The spent liquor at 40 wt % from dissolving poplar wood at
P75T80t20 was diluted to 10 wt %, below the p-TsOH minimal
hydrotrope concentration of 11.5 wt %. 10 mL of the diluted spent
liquor was centrifuged at 3000 g for 10 min to precipitate the
dissolved lignin. 7.5 mL of DI water was added back to further
dilute the spent liquor to p-TsOH concentration of approximately 2
wt %. Almost all dissolved lignin was precipitated through
centrifugation. This was due to the strong ionic strength, which
compressed the double electric layer on the surface of suspended
lignin particles, making the lignin particles aggregate to
precipitate out under the centrifugation force. Most of the ions
were removed through further centrifugation and removing
supernatant (or acid) followed by dilution, which resulted in a
suspension with a p-TsOH concentration of 0.4 wt %, centrifugation
with 3000 g for 10 min was unable to precipitate the charge
particles due to the strong electrostatic repulsions among them,
resulting in a turbid supernatant. This turbid supernatant
exhibited a significant Tyndall effect; i.e., a red laser beam was
visible in the direction perpendicular to its incident direction
due to light scattering of very small particles. This showed that
the dispersion was an aqueous sol, or colloidal system, that
contained nanoparticles of lignin or LNPs.
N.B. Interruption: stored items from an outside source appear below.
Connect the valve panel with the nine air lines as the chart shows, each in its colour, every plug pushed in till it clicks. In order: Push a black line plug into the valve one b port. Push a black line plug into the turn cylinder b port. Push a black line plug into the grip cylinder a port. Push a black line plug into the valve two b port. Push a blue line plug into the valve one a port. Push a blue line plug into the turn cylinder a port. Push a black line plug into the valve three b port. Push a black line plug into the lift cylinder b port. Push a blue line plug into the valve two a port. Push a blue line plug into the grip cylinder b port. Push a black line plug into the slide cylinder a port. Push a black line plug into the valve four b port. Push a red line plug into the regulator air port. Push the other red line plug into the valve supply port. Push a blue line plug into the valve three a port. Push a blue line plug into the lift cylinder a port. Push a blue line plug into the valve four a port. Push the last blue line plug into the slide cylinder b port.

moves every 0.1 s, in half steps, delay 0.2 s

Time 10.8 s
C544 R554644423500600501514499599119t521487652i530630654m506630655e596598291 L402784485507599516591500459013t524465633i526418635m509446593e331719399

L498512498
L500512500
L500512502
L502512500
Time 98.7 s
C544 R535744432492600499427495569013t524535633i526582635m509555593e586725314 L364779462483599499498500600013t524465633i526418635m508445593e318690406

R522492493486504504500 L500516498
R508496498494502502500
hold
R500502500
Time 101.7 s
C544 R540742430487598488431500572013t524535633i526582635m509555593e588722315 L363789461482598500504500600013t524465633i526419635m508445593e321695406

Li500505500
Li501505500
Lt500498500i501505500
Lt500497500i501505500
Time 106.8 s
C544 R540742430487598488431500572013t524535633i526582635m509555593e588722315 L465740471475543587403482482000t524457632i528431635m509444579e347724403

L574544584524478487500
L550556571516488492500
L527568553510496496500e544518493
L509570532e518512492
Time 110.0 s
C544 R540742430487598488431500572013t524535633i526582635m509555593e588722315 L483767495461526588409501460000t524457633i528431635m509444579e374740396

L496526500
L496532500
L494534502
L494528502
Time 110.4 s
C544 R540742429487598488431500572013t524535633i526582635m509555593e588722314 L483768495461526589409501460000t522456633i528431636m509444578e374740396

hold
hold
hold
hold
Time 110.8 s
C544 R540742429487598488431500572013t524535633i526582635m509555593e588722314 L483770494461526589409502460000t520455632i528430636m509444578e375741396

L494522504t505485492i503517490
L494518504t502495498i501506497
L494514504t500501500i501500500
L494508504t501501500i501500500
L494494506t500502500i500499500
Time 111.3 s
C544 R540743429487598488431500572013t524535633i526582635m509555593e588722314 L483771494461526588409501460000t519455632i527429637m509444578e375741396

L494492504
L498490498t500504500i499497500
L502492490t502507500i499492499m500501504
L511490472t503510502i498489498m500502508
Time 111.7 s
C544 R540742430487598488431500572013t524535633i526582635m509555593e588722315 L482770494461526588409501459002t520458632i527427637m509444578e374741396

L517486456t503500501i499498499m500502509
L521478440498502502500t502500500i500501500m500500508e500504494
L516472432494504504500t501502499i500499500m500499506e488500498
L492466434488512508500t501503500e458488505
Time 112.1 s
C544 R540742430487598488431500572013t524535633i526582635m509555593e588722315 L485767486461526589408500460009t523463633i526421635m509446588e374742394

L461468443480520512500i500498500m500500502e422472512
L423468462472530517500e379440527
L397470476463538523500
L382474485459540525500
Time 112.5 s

The turbid supernatant and precipitate after the third centrifuge
step were thoroughly mixed back together to examine all the lignin
particles in the diluted spent liquor. An AFM topographic image of
the resultant whole diluted suspension deposited on a fresh mica
sheet is shown in the FIG. 14. The image confirmed nanoscale lignin
particles formed through self-assembly of dissolved lignin after
dilution. The sizes of the lignin nanoparticles ranged from 100 nm
to 1 micrometer. Aggregates could be observed as shown by the
multiple peaks in profile 1 in FIG. 15 corresponding to line 1 in
FIG. 14. Less aggregated particles are observed from AFM height
scanning profiles indicated by the separated single peaks in
profile 2 (dashed line in FIG. 15), which correspond to line 2 in
FIG. 14; and the diameter and thickness were determined to be
approximately 500 and 50 nm, respectively. This suggests that the
resultant LNPs were oblate spheroids.
The mixed diluted spent liquor was centrifuged at different speeds,
after which the turbid supernatant was examined by AFM. Larger
particles were precipitated during centrifugation, while only
smaller particles remained in the supernatant. After air drying the
supernatant on a mica plate, the sample obtained from
centrifugation at 3000 g for 10 min contained lignin particle
aggregates with lateral size of approximately 600 nm, as shown in
FIG. 16A. Increasing centrifuge speed to 10000 g or higher, removed
additional aggregates and large particles, resulting in relatively
uniform and small LNPs in the supernatant as shown in FIGS. 16B and
16C. Typical LNP lateral sizes are approximately 200 and 50 nm at
10000 g and 15000 g, respectively. These results indicate that the
diluted spent acid liquor contained lignin particles from tens of
nanometers to approximately 1 micron. Furthermore, the large
particles can be separated through centrifugation. AFM height
measurements of the three supernatant samples are presented in FIG.
17. The heights are much smaller than their lateral dimensions.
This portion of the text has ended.